Re: [PATCH 4/5] fs: honor LOOKUP_NONBLOCK for the last part of file open

Linus Torvalds <torvalds@xxxxxxxxxxxxxxxxxxxx> · Sat, 12 Dec 2020 14:03:02 -0800

On Sat, Dec 12, 2020 at 1:25 PM Jens Axboe <axboe@xxxxxxxxx> wrote:
>
> Do we ever do long term IO _while_ holding the direcoty inode lock? If
> we don't, then we can probably just ignore that side alltogether.

The inode lock is all kinds of messy. Part of it is that we have these
helper functions for taking it ("inode_lock_shared()" and friends).
Part of it is that some codepaths do *not* use those helpers and use
"inode->i_rwsem" directly. And part of it is that our comments
sometimes talk about the old name ("i_mutex").

The inode lock *can* be a problem.
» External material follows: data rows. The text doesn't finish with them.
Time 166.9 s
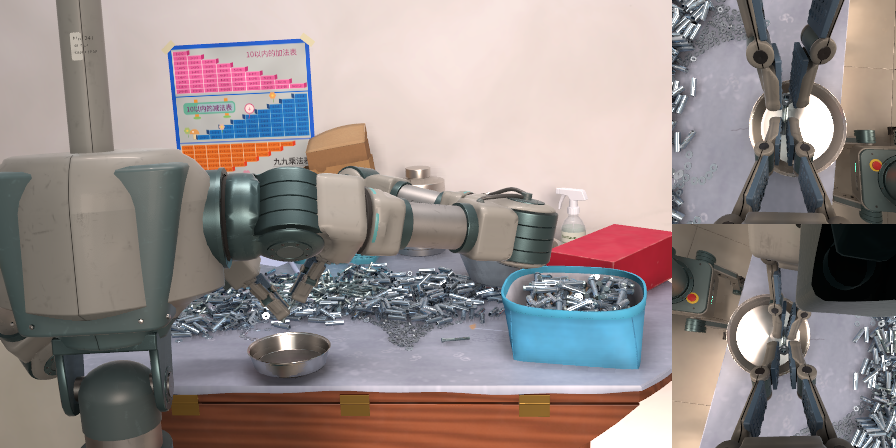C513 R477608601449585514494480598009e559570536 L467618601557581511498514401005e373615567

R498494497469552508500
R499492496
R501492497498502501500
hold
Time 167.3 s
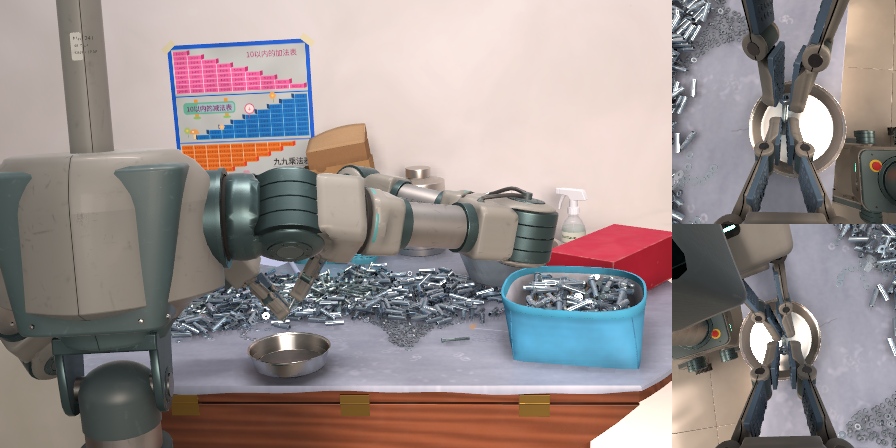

The historical problem point is
actually readdir(), which takes the lock for reading, but does so over
not just IO but also the user space accesses.
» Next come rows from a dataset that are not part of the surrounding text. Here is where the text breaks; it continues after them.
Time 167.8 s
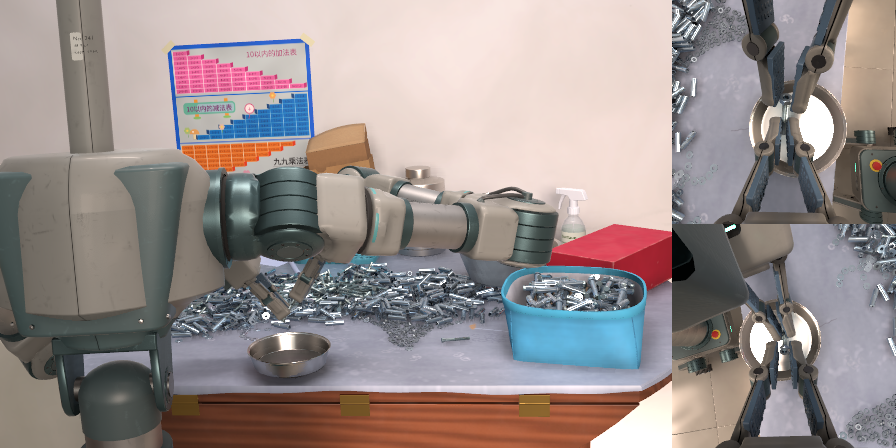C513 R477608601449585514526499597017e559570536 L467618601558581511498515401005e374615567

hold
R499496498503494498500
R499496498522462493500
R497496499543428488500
That used to be a huge problem when it was a mutex, not an rwlock. But
I think it can still be a problem for (a) filesystems that haven't
been converted to 'iterate_shared' or (b) if a slow readdir has the
lock, and a O_CREAT comes in, then new readers will block too.

Honestly, the inode lock is nasty and broken. It's made worse by the
fact that it really doesn't have great semantics: filesystems use it
randomly for internal "lock this inode" too.

A lot of inode lock users don't actually do any IO at all. The
messiness of that lock comes literally from the fact that it was this
random per-inode lock that just grew a lot of random uses. Many of
them aren't particularly relevant for directories, though.

It's one of my least favorite locks in the kernel, but practically
speaking it seldom causes problems.

But if you haven't figured out the pattern by now, let's just say that
"it's completely random".

It would be interesting to see if it causes actual problems. Because
maybe that could push us towards fixing some of them.

               Linus